Solved – Compendium of cross-validation techniques

cross-validation

I'm wondering if anybody knows of a compendium of cross-validation techniques with a discussion of the differences between them and a guide on when to use each of them. Wikipedia has a list of the most common techniques, but I'm curious if there are other techniques, and if there are any taxonomies for them.

For example, I just run into a library that allows me to choose one of the following strategies:

  • Hold out
  • Bootstrap
  • K Cross-validation
  • Leave one out
  • Stratified Cross Validation
  • Balanced Stratified Cross Validation
  • Stratified Hold out
  • Stratified Bootstrap

and I am trying to understand what stratified and balanced mean in bootstrapping, hold out or CV.

We can also turn this post into a community wiki if people want ,and collect a discussion of techniques or taxonomies here.

Best Answer

You can add to that list:

  • Repeated-cross validation
  • Leave-group-out cross-validation
  • Out-of-bag (for random forests and other bagged models)
  • The 632+ bootstrap

I don't really have a lot of advice as far as how to use these techniques or when to use them. You can use the caret package in R to compare CV, Boot, Boot632, leave-one-out, leave-group-out, and out-of-bag cross-validation.

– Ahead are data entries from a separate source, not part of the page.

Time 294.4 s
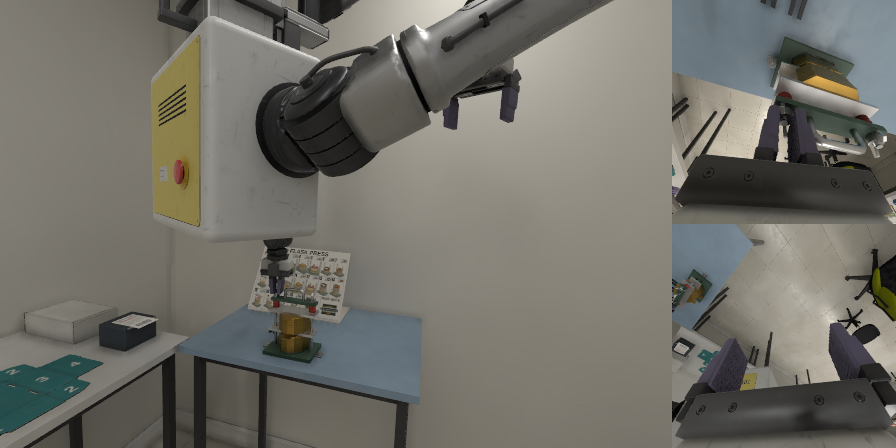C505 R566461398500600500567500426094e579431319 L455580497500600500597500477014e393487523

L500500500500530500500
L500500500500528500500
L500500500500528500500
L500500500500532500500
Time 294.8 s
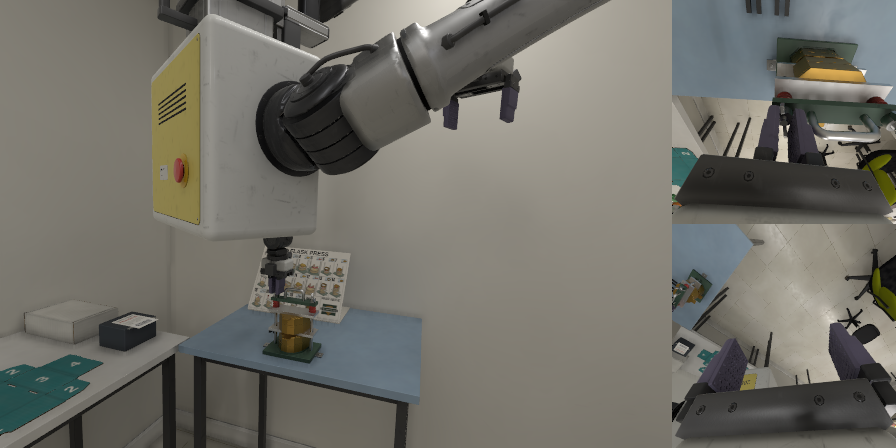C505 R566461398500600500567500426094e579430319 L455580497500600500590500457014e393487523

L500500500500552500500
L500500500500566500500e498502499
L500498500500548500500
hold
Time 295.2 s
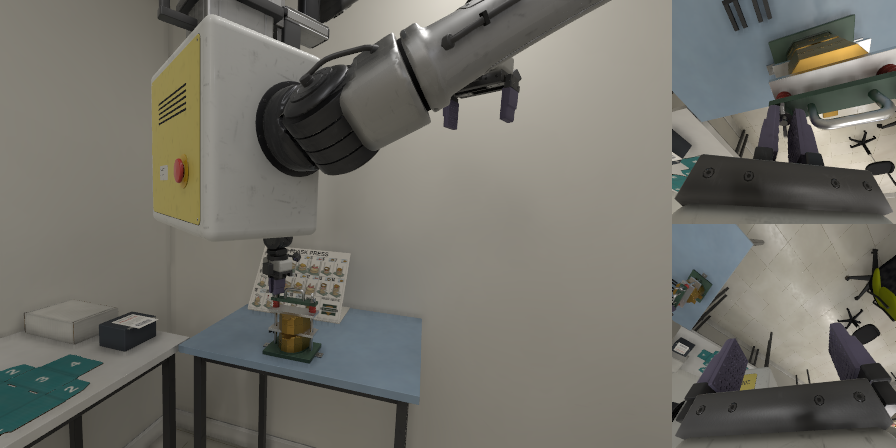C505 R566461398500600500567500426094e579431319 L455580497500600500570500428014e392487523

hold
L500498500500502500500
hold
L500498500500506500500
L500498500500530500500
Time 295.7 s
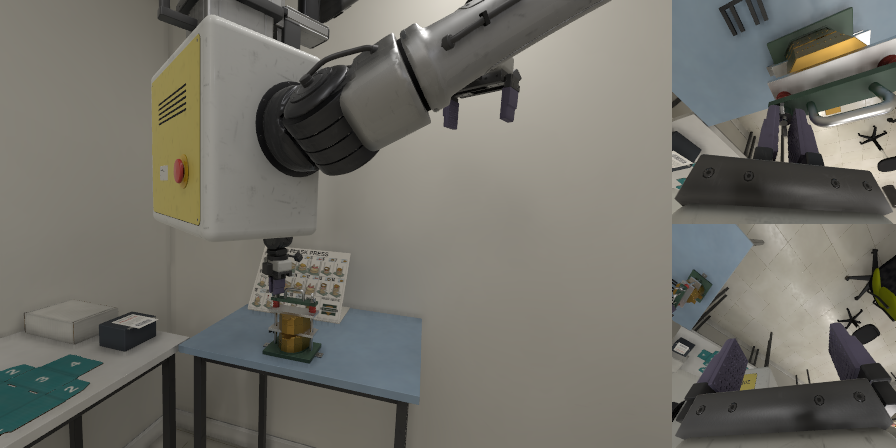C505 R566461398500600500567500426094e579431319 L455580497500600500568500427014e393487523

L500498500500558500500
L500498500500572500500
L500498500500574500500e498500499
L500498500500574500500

In general, I usually use the boostrap because it is less computationally intensive than repeated k-fold CV, or leave-one-out CV. Boot632 is my algorithm of choice because it doesn't require much more computation than the bootstrap, and has show to be better than cross-validation or the basic bootstap in certain situations.

I almost always use out-of-bag error estimates for random forests, rather than cross-validation. Out-of-bag errors are generally unbiased, and random forests take long enough to compute as it is.